Essa é uma análise de duas partes do jogo que tomou a internet de assalto nas últimas semanas chamado Doki Doki Literature Club. A primeira é pra convencer você, caro leitor, que ainda não jogou esse jogo e mantém dúvidas sobre a qualidade do mesmo.
A segunda é para demonstrar como sua narrativa, e principalmente sua resolução, se relacionam com um dos principais elementos da tragédia grega, a inevitabilidade do destino. Portanto embarque nessa aventura literária do Clube de Literatura Doki Doki.
Doki Doki Lit o que?
Doki Doki Literature Club é o tipo de jogo que quanto menos se sabe sobre ele, melhor. Portanto fazer um review adequado e sem spoilers é basicamente uma longa caminhada num campo minado. Por esse motivo essa primeira parte apenas levantarei alguns aspectos do jogo que podem alimentar a curiosidade e vontade de descobrir a obra.
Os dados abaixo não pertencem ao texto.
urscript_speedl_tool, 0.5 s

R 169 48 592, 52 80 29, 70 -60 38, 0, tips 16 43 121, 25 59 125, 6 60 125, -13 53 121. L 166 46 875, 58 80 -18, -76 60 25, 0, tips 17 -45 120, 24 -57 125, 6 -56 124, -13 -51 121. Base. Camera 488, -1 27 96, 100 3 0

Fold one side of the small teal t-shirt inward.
Em um grande resumo, DDLC é um date simulator tematizado com Horror Psicológico com uma estrutura ludológica pós-moderna. Não se preocupe, eu irei descrever exatamente o que cada termo nessa frase significa mais detalhadamente.
Date Simulator?
Date Simulator (ou simulador de encontros) é um jogo focado em colocar o protagonista frente a diversas possibilidades de romances com um ou diversos personagens diferentes dentro de uma história.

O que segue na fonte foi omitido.